Zenade Ressources Limited et Zenade Finance Limited sont toutes deux domiciliées dans une boîte postale de Road Town, capitale des îles Vierges britanniques. La création de ces sociétés remontent au moins à 2006, comme le montrent les documents de la banque HSBC à l’origine des SwissLeaks. D’après ce même document, un compte en banque lié à Zenade Ressources Ltd a affiché un maximum de 2.837.034$ sur la période 2006/2007.

En fuite depuis janvier 2011, Belhassen Trabelsi ne peut plus accéder à ses avoirs, gelés dans de nombreuses juridictions. En revanche, rien n’indique que le compte de Zenade Ressources Ltd soit concerné par ces sanctions, étant donné que le système de nomination d’administrateurs permet de dissimuler l’identité du bénéficiaire réel. 

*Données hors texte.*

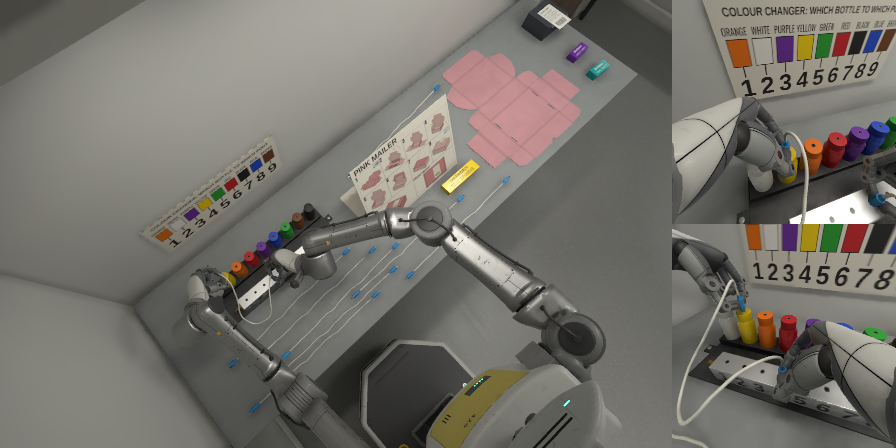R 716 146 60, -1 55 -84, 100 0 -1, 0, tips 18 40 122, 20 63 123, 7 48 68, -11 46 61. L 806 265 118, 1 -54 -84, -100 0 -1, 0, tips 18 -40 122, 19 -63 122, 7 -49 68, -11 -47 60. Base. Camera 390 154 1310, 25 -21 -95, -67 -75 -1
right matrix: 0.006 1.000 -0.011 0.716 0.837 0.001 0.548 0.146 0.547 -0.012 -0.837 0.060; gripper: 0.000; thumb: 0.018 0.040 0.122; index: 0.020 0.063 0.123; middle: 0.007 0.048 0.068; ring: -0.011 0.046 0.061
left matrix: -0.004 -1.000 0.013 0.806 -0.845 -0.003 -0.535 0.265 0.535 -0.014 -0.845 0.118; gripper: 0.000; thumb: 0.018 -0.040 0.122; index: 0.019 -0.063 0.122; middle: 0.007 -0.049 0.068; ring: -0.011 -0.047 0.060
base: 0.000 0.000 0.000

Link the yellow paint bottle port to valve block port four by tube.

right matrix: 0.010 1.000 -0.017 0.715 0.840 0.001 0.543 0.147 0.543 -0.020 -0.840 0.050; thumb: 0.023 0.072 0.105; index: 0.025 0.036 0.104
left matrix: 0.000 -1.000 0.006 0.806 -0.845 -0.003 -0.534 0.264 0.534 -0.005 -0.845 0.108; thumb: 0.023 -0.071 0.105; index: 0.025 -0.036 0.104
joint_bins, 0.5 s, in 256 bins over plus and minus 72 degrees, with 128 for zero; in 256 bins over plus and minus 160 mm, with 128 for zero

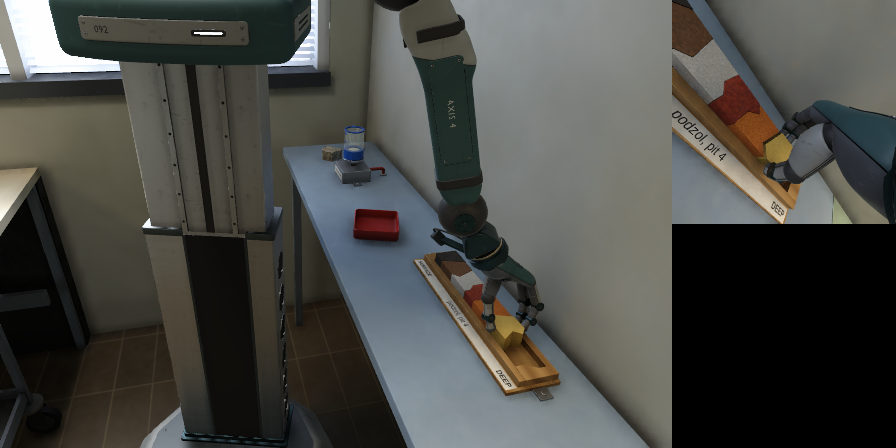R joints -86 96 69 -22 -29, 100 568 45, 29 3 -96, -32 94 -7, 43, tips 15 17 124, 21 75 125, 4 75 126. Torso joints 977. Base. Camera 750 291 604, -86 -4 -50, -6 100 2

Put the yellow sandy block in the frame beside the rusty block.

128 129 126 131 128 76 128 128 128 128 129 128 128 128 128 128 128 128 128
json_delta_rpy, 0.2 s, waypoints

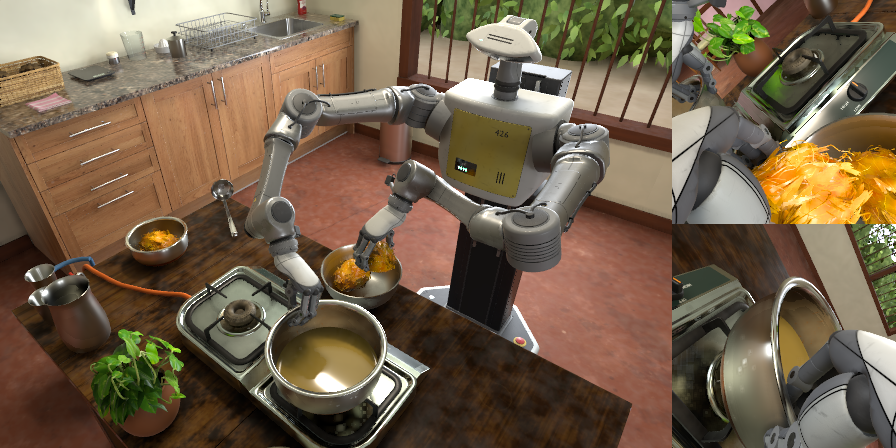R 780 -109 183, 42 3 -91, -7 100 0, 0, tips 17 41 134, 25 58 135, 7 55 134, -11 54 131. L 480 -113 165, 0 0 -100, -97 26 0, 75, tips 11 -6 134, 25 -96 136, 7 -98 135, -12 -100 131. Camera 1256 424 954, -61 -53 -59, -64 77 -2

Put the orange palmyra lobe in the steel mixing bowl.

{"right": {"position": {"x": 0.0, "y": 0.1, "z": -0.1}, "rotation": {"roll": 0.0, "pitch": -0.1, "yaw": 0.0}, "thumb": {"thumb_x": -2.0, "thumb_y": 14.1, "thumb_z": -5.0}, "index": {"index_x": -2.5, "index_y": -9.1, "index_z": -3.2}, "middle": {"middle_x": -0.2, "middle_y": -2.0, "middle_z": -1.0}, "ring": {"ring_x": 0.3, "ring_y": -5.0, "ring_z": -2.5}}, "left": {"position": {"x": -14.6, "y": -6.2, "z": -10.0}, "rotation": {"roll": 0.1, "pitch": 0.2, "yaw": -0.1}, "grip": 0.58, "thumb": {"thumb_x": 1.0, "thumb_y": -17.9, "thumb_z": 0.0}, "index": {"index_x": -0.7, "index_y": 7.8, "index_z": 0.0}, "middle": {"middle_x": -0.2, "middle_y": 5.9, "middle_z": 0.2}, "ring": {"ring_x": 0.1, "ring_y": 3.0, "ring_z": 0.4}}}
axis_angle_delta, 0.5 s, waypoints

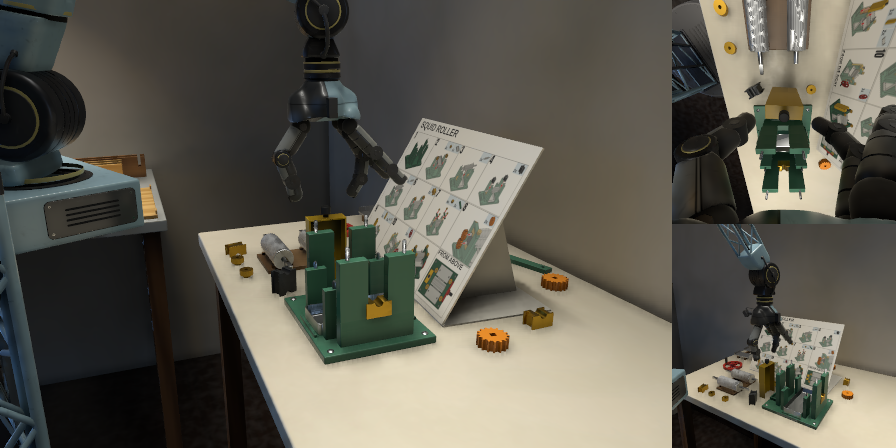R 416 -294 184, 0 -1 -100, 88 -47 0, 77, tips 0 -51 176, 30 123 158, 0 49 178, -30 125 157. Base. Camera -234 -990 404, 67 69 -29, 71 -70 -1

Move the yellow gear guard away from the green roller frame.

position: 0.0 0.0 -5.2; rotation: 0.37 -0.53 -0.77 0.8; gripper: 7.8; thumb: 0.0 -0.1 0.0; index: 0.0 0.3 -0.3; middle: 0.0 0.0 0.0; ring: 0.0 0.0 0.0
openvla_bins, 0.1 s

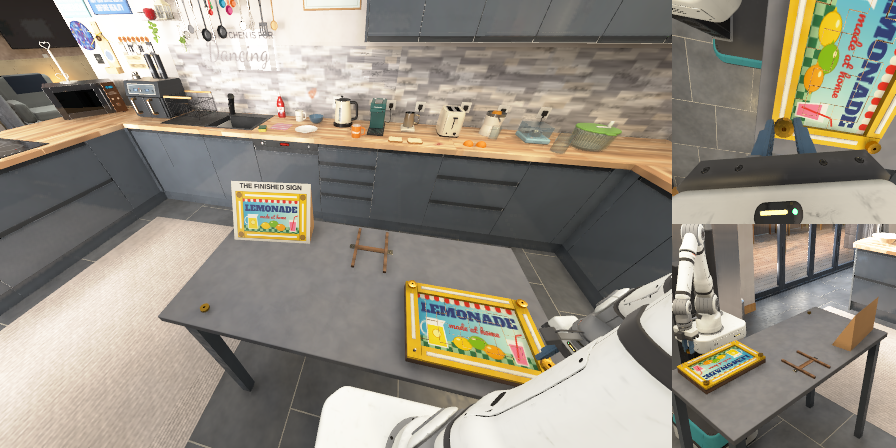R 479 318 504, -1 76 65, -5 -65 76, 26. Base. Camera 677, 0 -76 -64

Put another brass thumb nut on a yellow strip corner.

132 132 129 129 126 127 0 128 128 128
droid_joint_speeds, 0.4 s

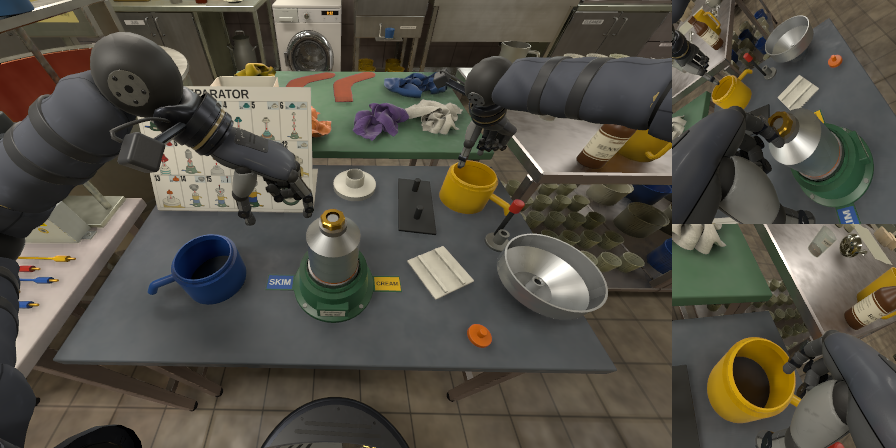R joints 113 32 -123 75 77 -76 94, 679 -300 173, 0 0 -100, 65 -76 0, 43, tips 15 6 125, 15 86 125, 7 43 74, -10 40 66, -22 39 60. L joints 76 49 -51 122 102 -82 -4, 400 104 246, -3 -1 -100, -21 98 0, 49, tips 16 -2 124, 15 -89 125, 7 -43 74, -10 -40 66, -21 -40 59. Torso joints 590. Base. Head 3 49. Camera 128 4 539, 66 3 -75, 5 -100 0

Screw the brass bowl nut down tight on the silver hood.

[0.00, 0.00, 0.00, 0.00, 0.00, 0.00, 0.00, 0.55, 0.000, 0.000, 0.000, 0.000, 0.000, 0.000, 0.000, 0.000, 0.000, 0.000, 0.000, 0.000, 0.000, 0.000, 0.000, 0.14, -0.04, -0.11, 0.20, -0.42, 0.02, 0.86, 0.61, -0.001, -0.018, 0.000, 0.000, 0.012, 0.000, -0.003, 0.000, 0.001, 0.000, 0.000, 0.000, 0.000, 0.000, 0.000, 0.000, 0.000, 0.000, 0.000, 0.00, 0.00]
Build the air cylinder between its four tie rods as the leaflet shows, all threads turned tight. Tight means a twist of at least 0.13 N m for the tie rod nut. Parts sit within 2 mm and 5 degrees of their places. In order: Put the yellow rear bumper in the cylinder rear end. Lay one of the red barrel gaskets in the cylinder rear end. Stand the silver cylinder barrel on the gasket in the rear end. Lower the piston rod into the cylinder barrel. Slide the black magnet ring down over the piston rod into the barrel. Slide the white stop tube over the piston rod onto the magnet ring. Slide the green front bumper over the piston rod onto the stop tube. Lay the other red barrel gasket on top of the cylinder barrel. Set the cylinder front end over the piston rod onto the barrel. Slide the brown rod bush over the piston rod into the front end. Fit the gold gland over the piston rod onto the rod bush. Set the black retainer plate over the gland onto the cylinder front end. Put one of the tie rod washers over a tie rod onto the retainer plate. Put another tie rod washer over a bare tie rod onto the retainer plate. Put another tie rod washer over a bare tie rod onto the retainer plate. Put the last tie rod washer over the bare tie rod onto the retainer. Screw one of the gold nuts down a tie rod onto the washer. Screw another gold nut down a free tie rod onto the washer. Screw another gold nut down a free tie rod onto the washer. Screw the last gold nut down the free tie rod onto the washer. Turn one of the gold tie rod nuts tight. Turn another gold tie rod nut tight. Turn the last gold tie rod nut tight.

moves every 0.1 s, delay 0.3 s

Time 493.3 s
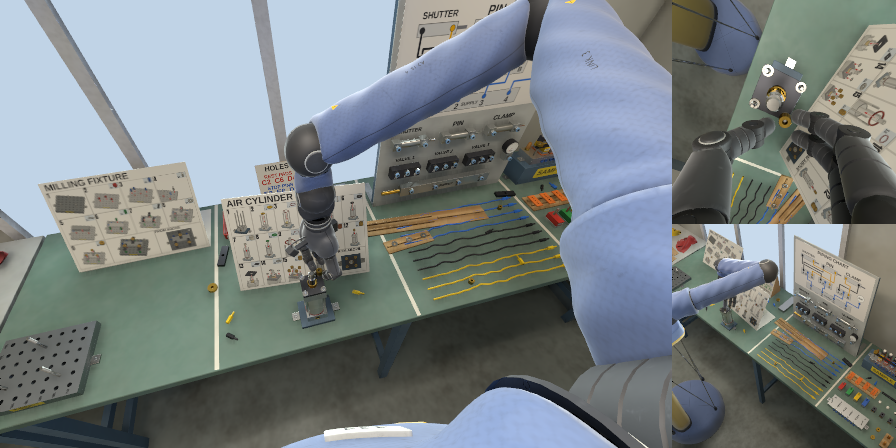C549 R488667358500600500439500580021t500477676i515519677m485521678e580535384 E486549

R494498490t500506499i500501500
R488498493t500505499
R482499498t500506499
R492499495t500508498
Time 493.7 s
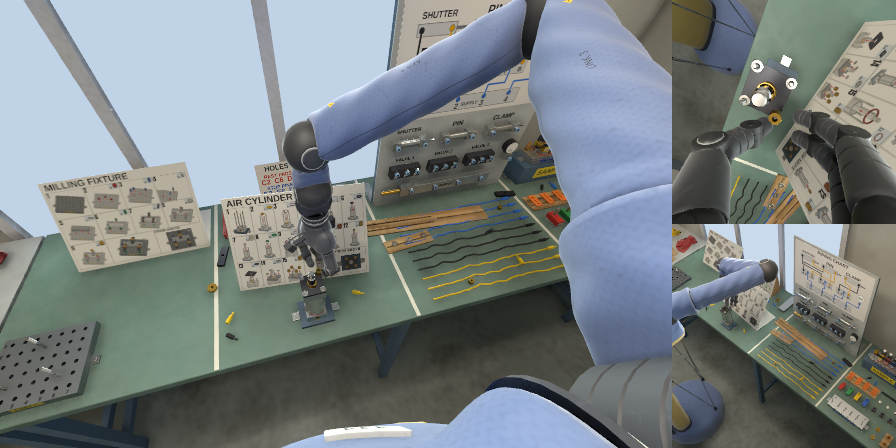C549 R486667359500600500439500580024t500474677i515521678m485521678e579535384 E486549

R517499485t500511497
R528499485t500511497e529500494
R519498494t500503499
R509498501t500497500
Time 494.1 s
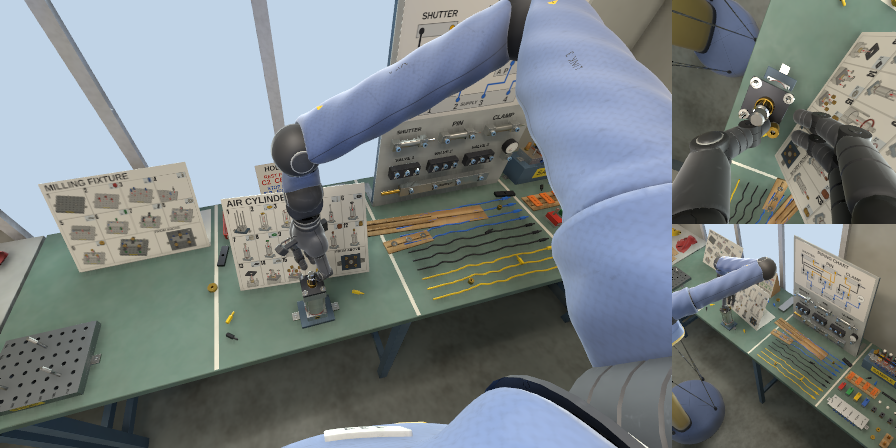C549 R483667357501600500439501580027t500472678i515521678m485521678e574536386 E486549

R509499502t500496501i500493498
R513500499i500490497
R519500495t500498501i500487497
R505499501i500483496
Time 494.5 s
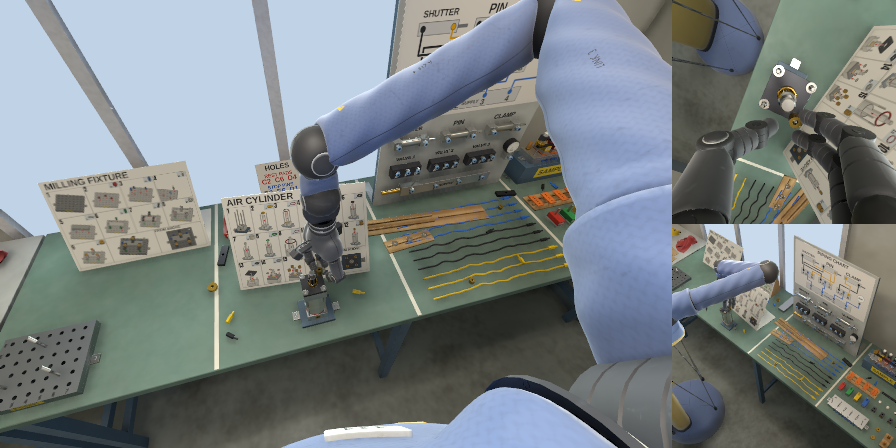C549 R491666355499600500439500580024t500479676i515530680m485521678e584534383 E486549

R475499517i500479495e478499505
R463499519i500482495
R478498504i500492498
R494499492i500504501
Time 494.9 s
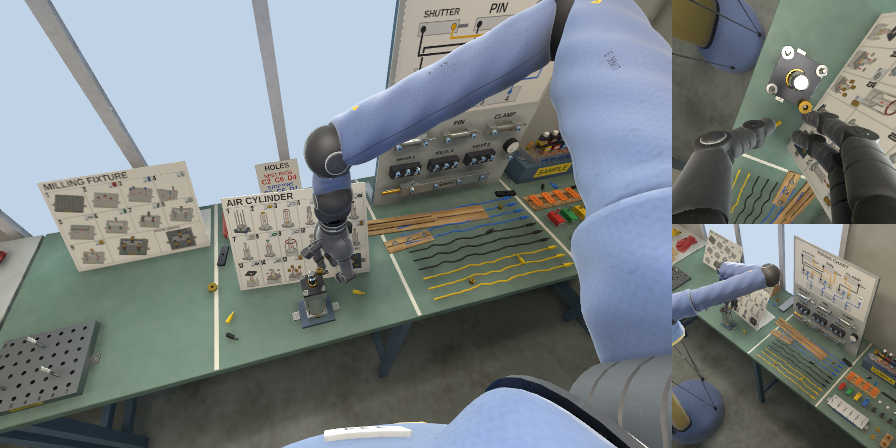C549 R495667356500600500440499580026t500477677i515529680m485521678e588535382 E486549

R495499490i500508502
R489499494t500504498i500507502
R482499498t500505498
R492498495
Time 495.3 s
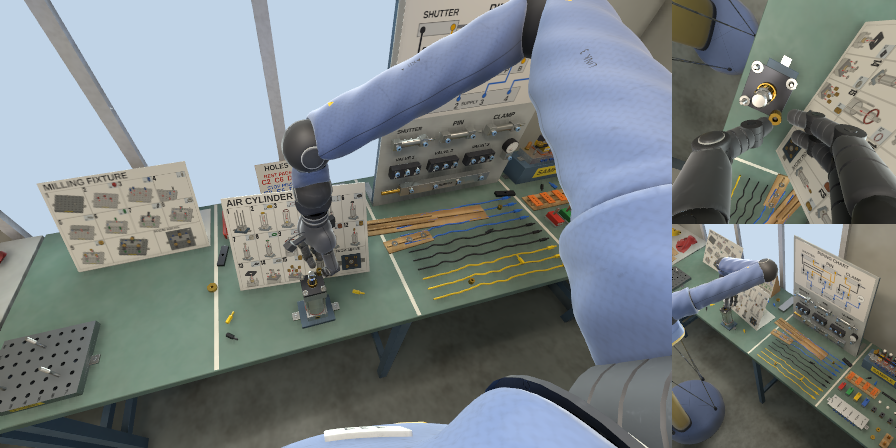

Finalement, Appleby ne s’occupera pas d’assister les avocat·es de Belhassen Trabelsi. Après avoir effectué les “vérifications de conflit” pour savoir si le cabinet pouvait traiter avec ce client, la réponse est négative. “Marion, j'ai bien peur que les conflits ne soient pas clairs et que nous ne puissions pas continuer”, répond Sarah M. employée d’Appleby, ajoutant qu’elle peut lui recommander une autre firme qui “pourrait ne pas avoir à refuser”.

À travers ces documents, inkyfada n’a pas pu savoir si Belhassen Trabelsi a fini par récupérer ses sociétés. Discret depuis sa fuite du pays en 2011, il a résidé plusieurs années au Canada avant de disparaître après le refus de sa demande d’asile en 2016. Il refait surface lorsqu’il est interpellé à Marseille en 2019. Brièvement incarcéré en France, il est ensuite remis en liberté, sous contrôle judiciaire. La Tunisie réclame depuis son extradition.